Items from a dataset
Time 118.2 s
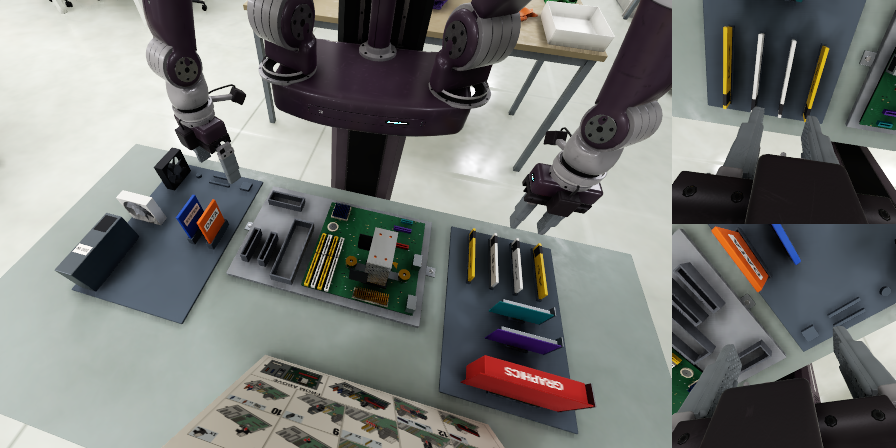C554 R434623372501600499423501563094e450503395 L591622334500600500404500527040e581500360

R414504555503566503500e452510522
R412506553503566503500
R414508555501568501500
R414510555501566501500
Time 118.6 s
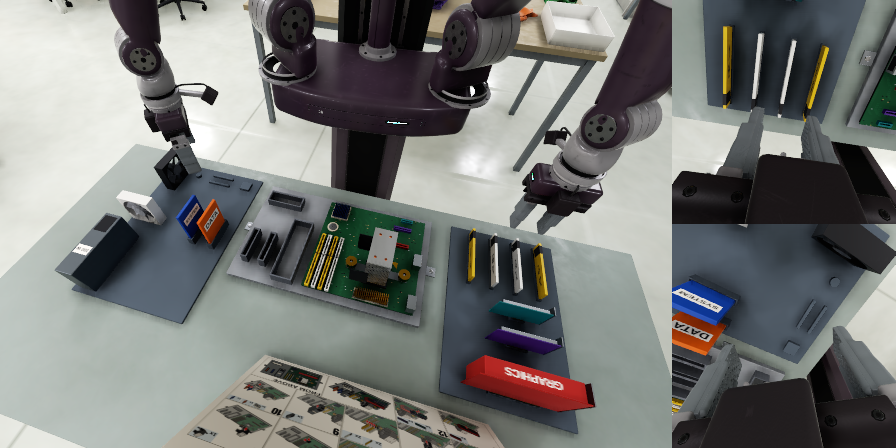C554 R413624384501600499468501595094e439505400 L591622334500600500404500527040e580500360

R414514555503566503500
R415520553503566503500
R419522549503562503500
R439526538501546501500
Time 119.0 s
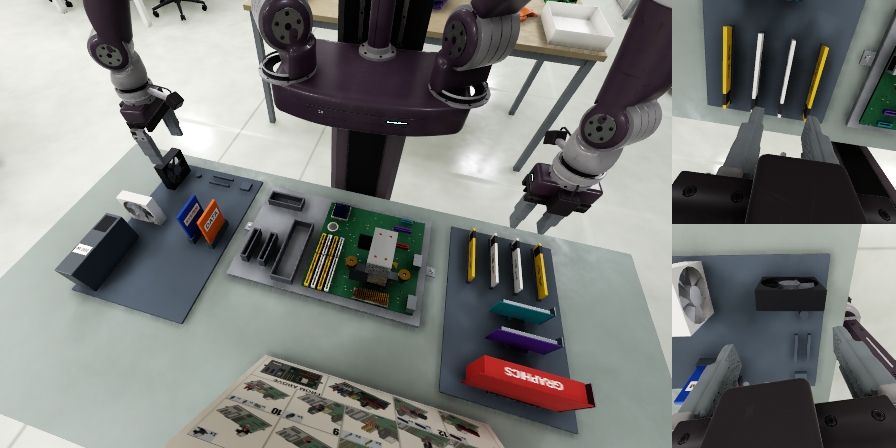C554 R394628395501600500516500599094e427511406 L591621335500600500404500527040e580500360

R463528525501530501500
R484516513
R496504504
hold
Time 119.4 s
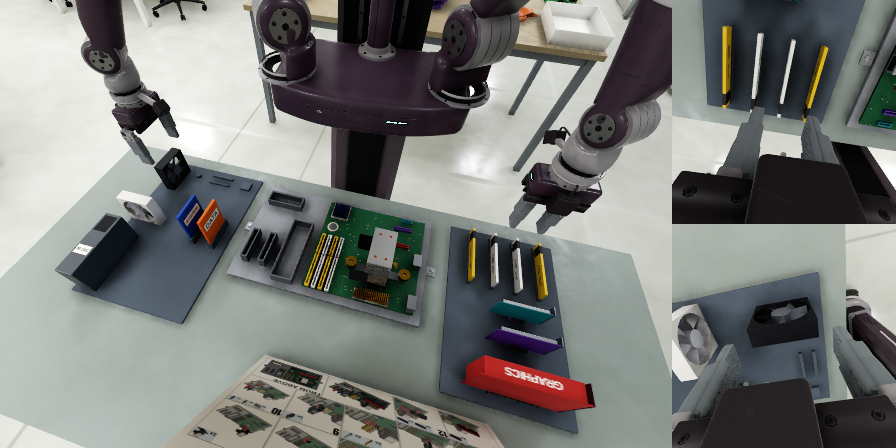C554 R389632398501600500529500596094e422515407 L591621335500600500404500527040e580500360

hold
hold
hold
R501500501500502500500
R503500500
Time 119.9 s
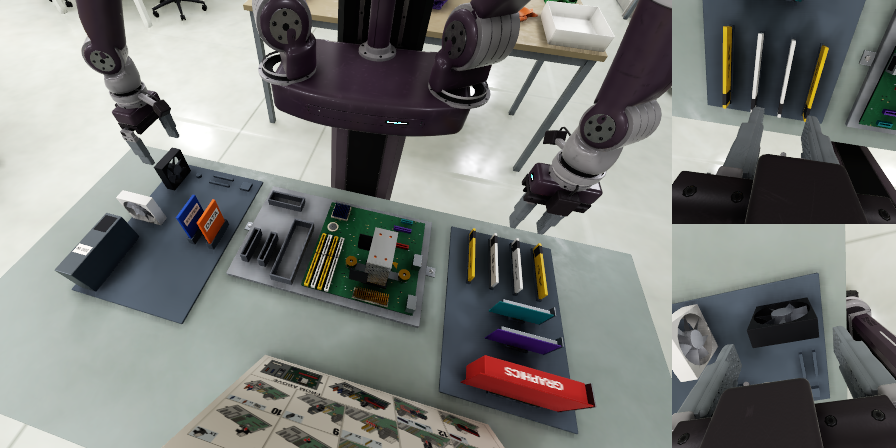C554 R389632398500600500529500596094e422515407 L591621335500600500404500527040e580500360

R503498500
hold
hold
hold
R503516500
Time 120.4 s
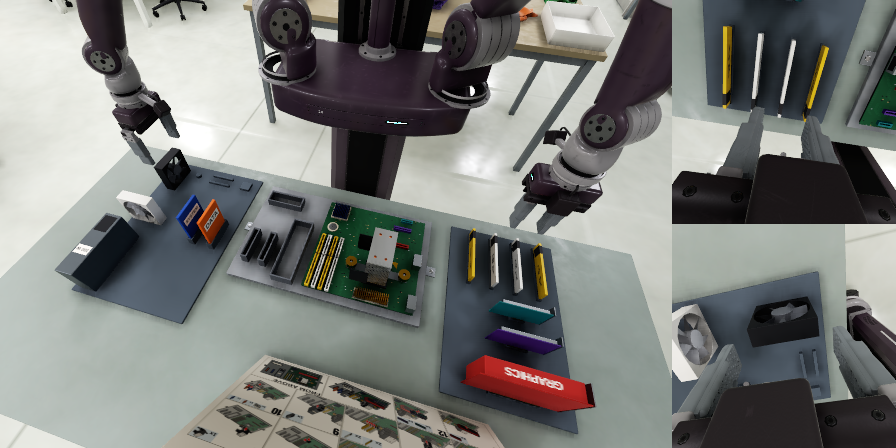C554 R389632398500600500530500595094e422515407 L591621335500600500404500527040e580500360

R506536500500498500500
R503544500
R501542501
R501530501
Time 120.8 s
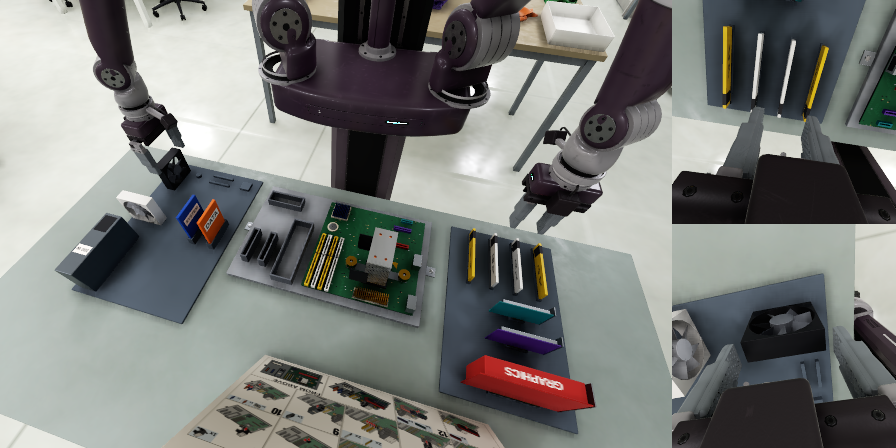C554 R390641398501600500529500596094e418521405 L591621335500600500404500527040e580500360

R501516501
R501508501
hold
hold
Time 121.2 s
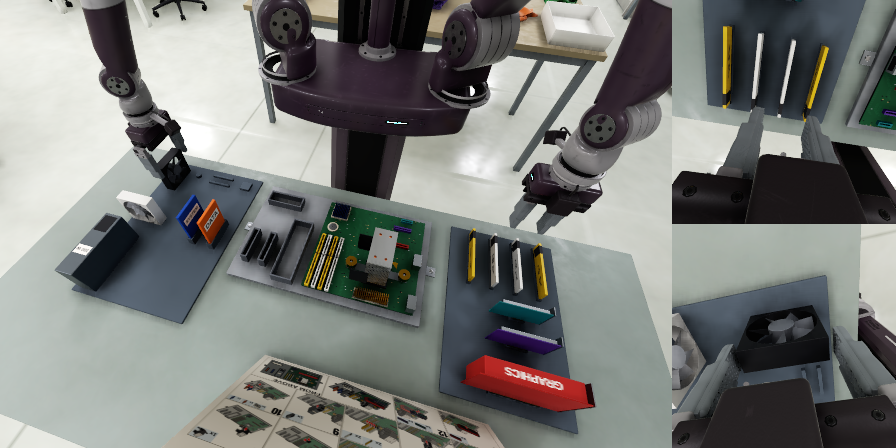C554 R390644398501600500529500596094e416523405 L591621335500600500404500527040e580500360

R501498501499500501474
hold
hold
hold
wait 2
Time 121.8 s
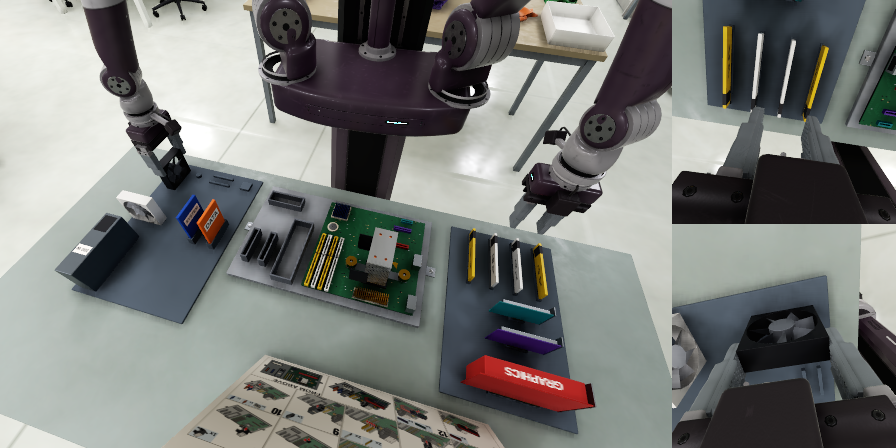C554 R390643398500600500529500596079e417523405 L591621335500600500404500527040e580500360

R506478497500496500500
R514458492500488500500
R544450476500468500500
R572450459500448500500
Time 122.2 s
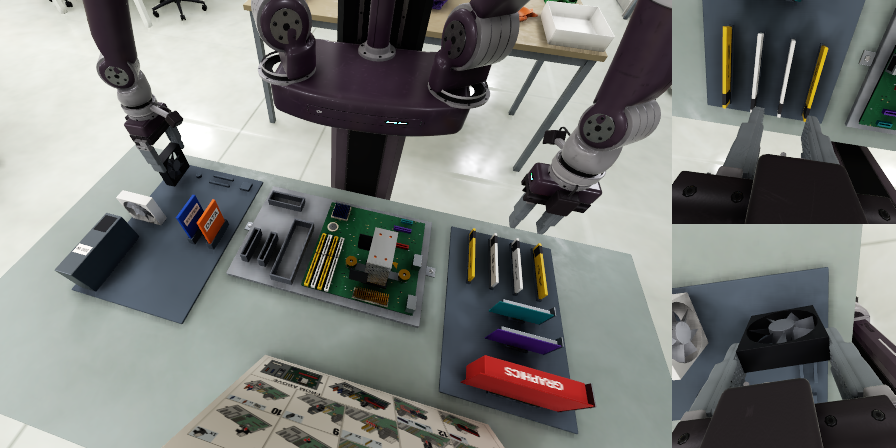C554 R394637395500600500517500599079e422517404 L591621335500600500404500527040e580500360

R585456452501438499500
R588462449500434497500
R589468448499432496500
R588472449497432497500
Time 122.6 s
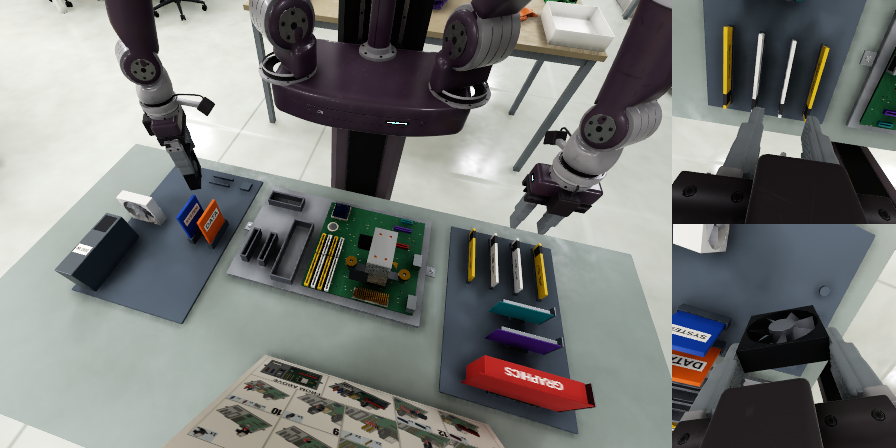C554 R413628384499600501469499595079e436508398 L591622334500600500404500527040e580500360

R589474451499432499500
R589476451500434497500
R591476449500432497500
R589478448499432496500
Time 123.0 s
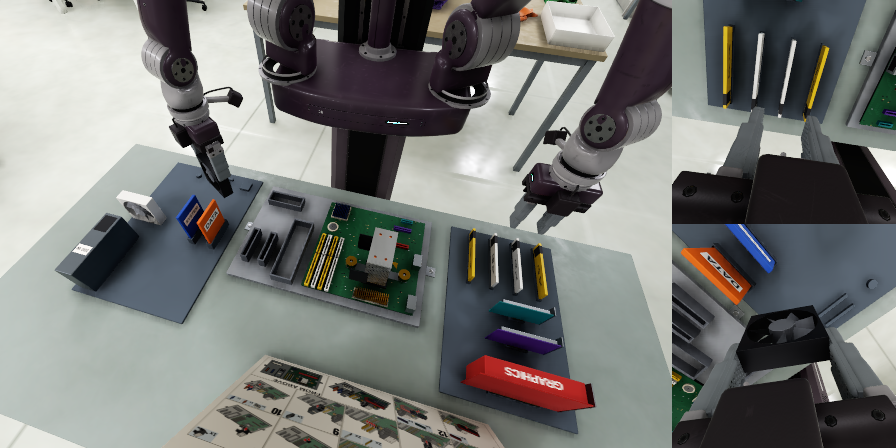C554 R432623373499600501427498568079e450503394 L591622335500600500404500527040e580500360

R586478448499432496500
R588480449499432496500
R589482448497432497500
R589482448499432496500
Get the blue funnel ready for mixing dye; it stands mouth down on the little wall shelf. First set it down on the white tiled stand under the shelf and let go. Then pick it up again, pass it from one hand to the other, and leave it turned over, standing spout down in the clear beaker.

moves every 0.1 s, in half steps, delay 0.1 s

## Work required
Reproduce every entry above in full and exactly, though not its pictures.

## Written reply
Time 118.2 s
C554 R434623372501600499423501563094e450503395 L591622334500600500404500527040e581500360

R414504555503566503500e452510522
R412506553503566503500
R414508555501568501500
R414510555501566501500
Time 118.6 s
C554 R413624384501600499468501595094e439505400 L591622334500600500404500527040e580500360

R414514555503566503500
R415520553503566503500
R419522549503562503500
R439526538501546501500
Time 119.0 s
C554 R394628395501600500516500599094e427511406 L591621335500600500404500527040e580500360

R463528525501530501500
R484516513
R496504504
hold
Time 119.4 s
C554 R389632398501600500529500596094e422515407 L591621335500600500404500527040e580500360

hold
hold
hold
R501500501500502500500
R503500500
Time 119.9 s
C554 R389632398500600500529500596094e422515407 L591621335500600500404500527040e580500360

R503498500
hold
hold
hold
R503516500
Time 120.4 s
C554 R389632398500600500530500595094e422515407 L591621335500600500404500527040e580500360

R506536500500498500500
R503544500
R501542501
R501530501
Time 120.8 s
C554 R390641398501600500529500596094e418521405 L591621335500600500404500527040e580500360

R501516501
R501508501
hold
hold
Time 121.2 s
C554 R390644398501600500529500596094e416523405 L591621335500600500404500527040e580500360

R501498501499500501474
hold
hold
hold
wait 2
Time 121.8 s
C554 R390643398500600500529500596079e417523405 L591621335500600500404500527040e580500360

R506478497500496500500
R514458492500488500500
R544450476500468500500
R572450459500448500500
Time 122.2 s
C554 R394637395500600500517500599079e422517404 L591621335500600500404500527040e580500360

R585456452501438499500
R588462449500434497500
R589468448499432496500
R588472449497432497500
Time 122.6 s
C554 R413628384499600501469499595079e436508398 L591622334500600500404500527040e580500360

R589474451499432499500
R589476451500434497500
R591476449500432497500
R589478448499432496500
Time 123.0 s
C554 R432623373499600501427498568079e450503394 L591622335500600500404500527040e580500360

R586478448499432496500
R588480449499432496500
R589482448497432497500
R589482448499432496500
Get the blue funnel ready for mixing dye; it stands mouth down on the little wall shelf. First set it down on the white tiled stand under the shelf and let go. Then pick it up again, pass it from one hand to the other, and leave it turned over, standing spout down in the clear beaker.

moves every 0.1 s, in half steps, delay 0.1 s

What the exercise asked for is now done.